The first mosque in the Outer Hebrides will open by summer after an online funding campaign passed its £50,000 funding target within just a few days of being launched.
Just over £55,000 had been raised by yesterday for the mosque in Stornoway, which had already been granted planning permission by Western Isles Council.
Aihtsham Rashid, 39, from Leeds, set up the Just Giving site to help the Muslim community on the Isle of Lewis, whose relatively small numbers were swollen recently by the arrival of six refugee families from Syria.
The mosque’s construction is strongly opposed by some hardline Presbyterians. The Free Church of Scotland (Continuing) urged its congregation to pray that “no mosque will ever appear in Stornoway” after the planning decision in August.
Mr Rashid, a builder, said that he had been contacted by the Syrian community asking for his help. He said: “Against all odds and opposition from the Free Church of Scotland they have now been granted permission to build.
“I have been personally requested to go up and help them with the build and planning due to my experience in building mosques.”
Mr Rashid said that construction was likely to take up to four months but he hoped to have secured the fabric of the building within a matter of weeks.
He added: “If we can get it watertight, we have electrics, it’s safe and we are weather proof there is no reason why there cannot be electrical heaters for the first Ramadan [May 15-June 14], to have a prayer here.
“Whether it is the first of Ramadan or the last of Ramadan, the 30th day or the first, inshallah [God willing], my target is to have a Ramadan prayer in here.”
The building, close to Stornoway harbour, was originally a house but has been empty for many years. The small mosque will comprise a prayer room with a meeting room across the hall.

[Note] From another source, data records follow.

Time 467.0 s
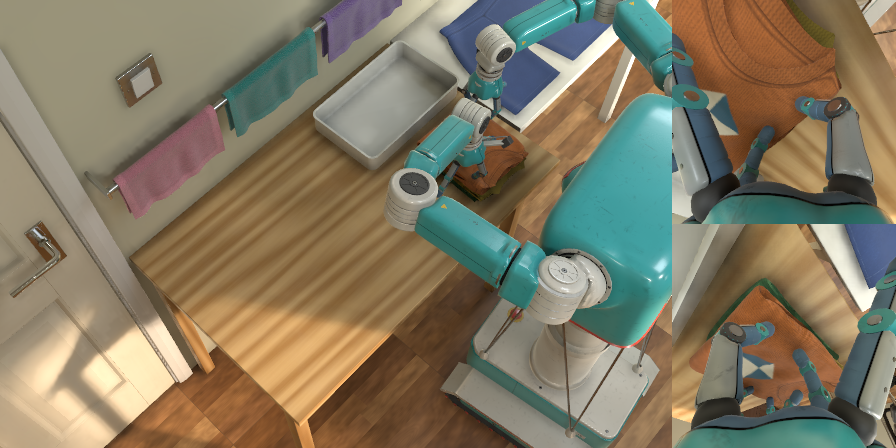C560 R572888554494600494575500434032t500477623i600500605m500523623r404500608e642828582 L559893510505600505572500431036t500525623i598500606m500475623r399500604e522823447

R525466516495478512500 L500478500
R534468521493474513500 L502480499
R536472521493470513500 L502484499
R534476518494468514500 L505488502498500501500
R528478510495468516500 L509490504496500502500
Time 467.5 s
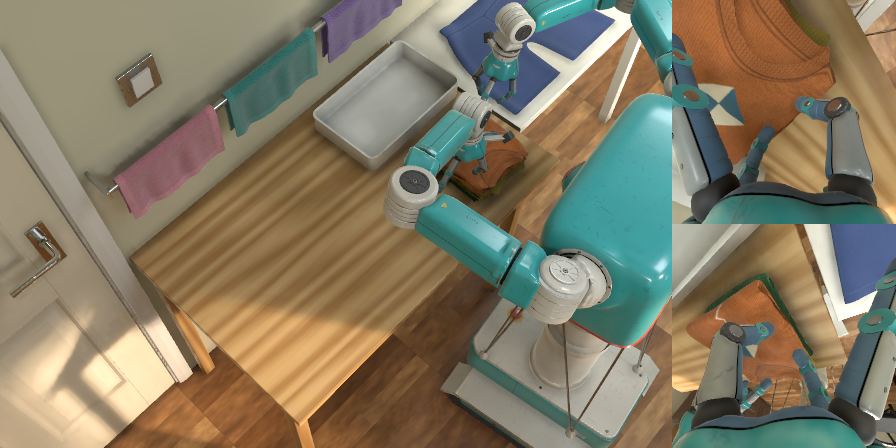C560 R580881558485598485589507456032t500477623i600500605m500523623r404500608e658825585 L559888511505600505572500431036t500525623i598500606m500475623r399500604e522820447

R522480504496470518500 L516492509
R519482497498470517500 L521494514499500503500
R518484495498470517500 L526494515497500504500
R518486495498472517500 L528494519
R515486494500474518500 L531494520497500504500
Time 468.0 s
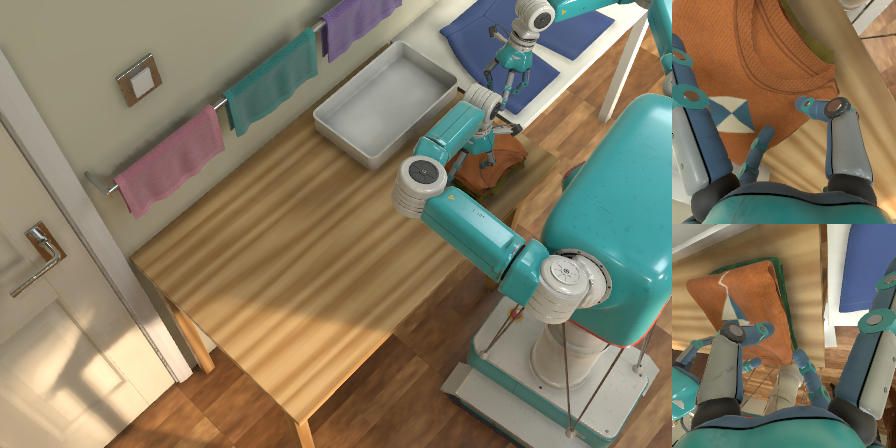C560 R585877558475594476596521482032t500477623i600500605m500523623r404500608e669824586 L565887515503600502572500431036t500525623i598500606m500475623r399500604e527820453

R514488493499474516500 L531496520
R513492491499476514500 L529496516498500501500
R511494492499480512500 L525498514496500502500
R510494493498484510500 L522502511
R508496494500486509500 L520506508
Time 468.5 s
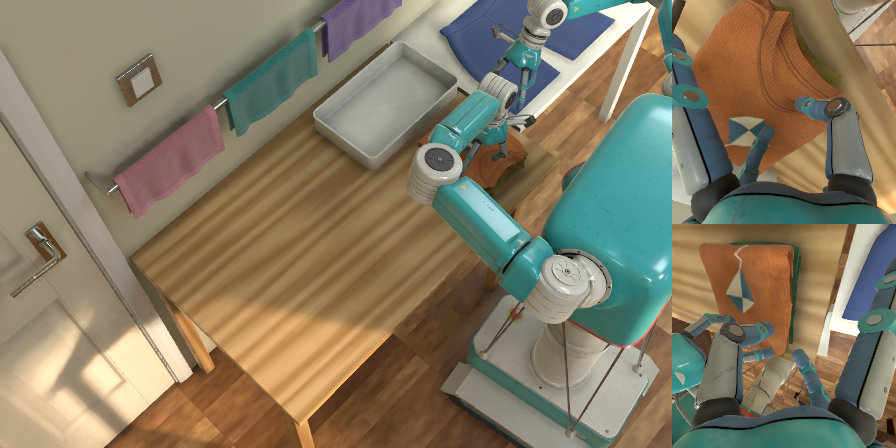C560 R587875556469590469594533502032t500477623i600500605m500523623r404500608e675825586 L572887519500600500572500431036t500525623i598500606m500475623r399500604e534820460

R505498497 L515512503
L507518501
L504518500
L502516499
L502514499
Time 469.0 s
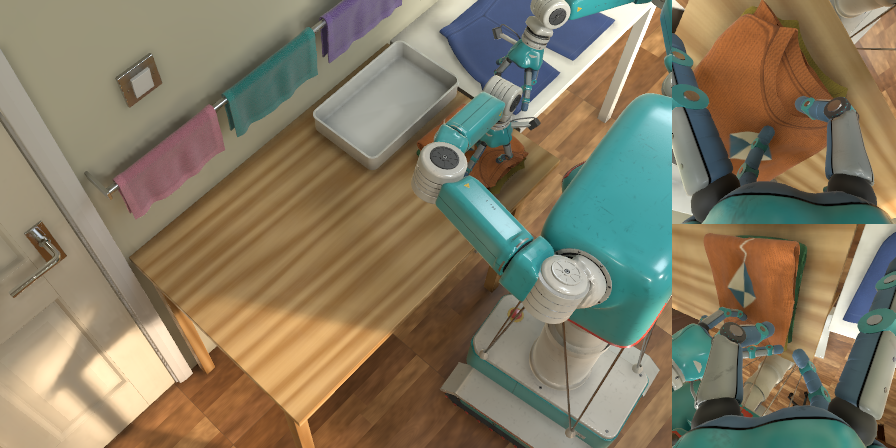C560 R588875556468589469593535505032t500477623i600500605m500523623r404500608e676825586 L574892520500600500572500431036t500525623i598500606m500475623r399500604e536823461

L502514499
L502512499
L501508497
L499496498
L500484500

The 2011 census records that as well as 20,452 Christians, there were 61 Muslims, 40 Buddhists, 37 Hindus, three Jews and a Sikh living in the Western Isles – another 97 people were of another religion, 5,014 said they had no religion and 1,979 did not state their religion.
Stornoway has a long established Muslim community.
And last year 18 more Syrian refugees arrived there. The four families bring to six, the number of families resettled in the town.
The council has no more plans to take any more refugees at this stage.